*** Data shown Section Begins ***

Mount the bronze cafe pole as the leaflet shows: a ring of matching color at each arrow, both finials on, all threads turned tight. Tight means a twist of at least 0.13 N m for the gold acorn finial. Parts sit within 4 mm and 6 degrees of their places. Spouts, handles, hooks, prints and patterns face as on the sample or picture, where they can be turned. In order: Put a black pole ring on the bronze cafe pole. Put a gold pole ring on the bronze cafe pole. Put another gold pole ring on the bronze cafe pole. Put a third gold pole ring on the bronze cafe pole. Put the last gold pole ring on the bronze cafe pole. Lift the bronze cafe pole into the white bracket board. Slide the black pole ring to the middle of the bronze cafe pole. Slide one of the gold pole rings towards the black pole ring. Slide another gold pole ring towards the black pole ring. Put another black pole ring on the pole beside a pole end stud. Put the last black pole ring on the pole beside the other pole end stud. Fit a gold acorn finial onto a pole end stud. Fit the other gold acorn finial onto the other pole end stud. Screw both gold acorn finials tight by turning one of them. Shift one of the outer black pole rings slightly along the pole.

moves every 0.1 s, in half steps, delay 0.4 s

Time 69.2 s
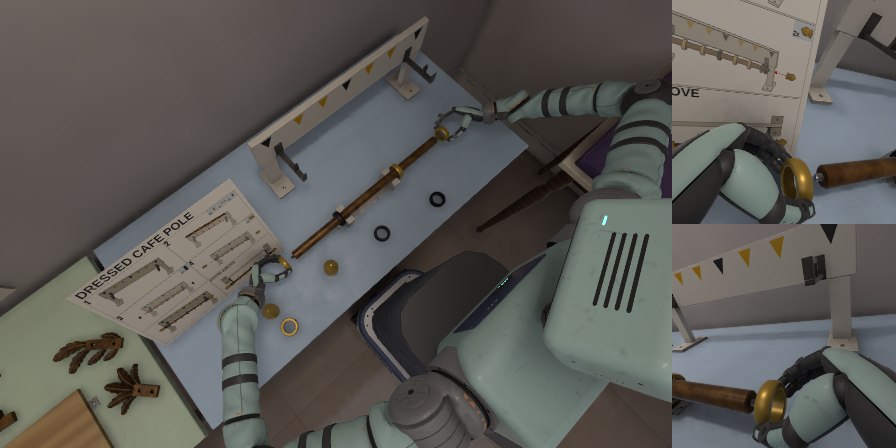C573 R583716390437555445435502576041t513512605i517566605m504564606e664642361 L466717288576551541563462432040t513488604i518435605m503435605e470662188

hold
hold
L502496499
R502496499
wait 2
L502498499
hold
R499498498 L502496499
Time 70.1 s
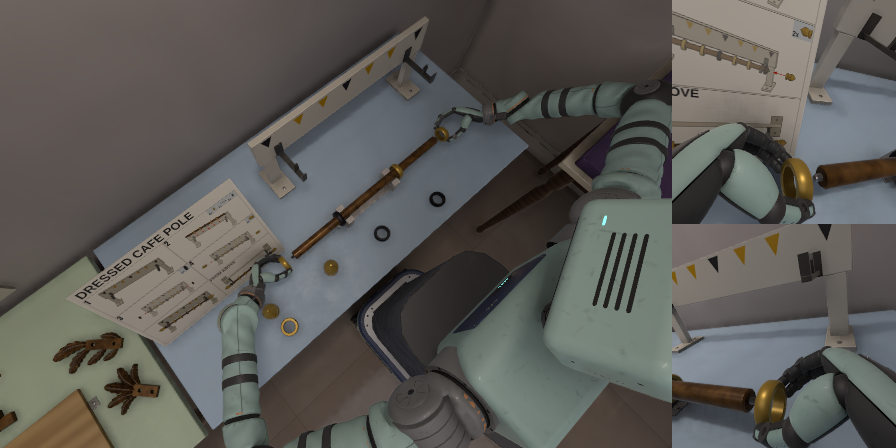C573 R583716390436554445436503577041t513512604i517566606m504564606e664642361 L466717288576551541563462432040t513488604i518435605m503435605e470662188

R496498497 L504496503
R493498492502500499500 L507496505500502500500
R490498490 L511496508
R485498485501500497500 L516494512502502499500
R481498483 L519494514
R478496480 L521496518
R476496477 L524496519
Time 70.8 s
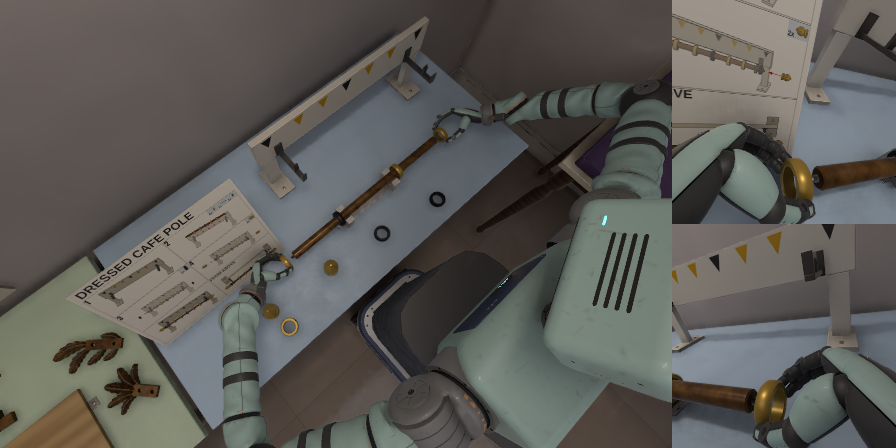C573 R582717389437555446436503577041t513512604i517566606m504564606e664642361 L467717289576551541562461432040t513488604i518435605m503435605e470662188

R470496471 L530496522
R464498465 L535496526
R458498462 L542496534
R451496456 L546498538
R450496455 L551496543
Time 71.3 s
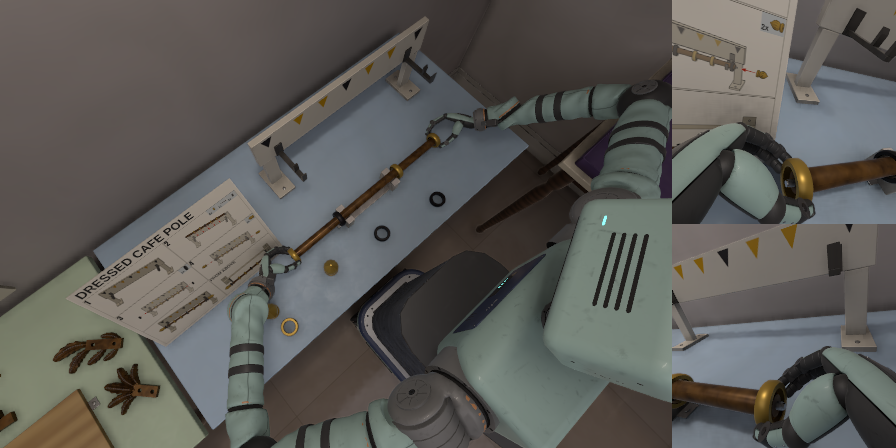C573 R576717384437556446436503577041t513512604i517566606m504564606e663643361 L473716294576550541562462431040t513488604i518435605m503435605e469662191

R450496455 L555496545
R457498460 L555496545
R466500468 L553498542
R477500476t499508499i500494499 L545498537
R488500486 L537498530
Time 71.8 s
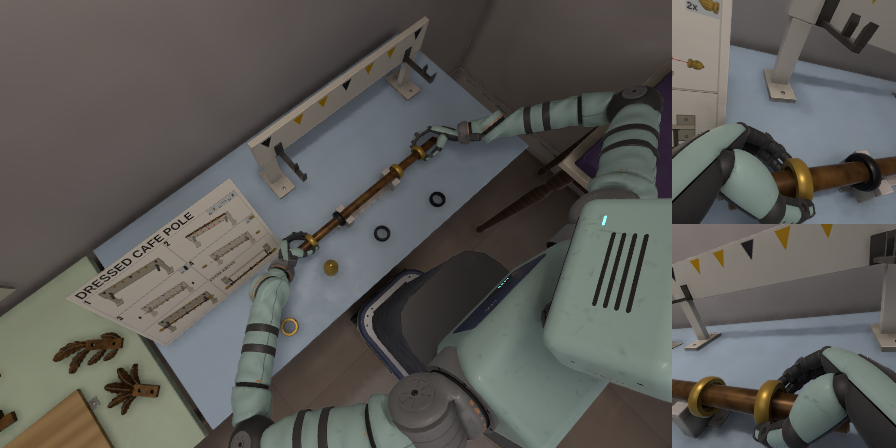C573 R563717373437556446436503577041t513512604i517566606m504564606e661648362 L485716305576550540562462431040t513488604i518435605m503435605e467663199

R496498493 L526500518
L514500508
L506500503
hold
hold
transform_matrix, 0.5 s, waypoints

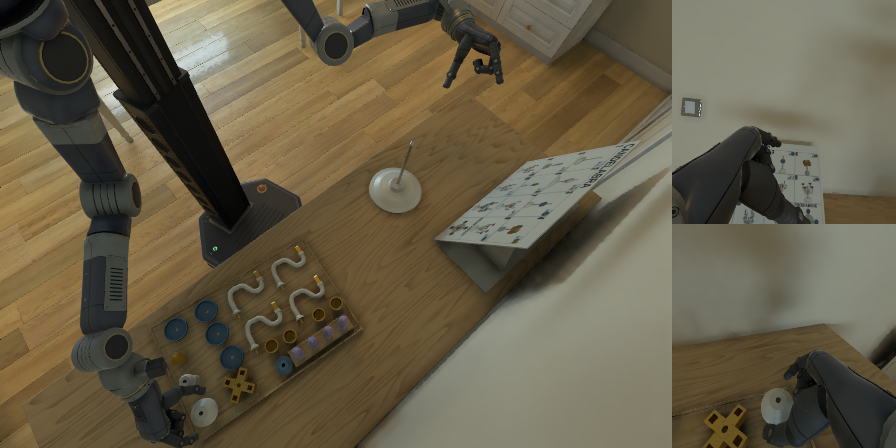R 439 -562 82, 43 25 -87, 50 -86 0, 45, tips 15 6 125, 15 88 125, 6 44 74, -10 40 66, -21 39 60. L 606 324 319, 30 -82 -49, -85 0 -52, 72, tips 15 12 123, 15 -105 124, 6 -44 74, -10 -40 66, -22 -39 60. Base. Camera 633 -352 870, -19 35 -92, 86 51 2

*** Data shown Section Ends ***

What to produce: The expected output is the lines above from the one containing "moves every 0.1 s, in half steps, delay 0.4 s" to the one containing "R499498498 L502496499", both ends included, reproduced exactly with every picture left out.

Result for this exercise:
moves every 0.1 s, in half steps, delay 0.4 s

Time 69.2 s
C573 R583716390437555445435502576041t513512605i517566605m504564606e664642361 L466717288576551541563462432040t513488604i518435605m503435605e470662188

hold
hold
L502496499
R502496499
wait 2
L502498499
hold
R499498498 L502496499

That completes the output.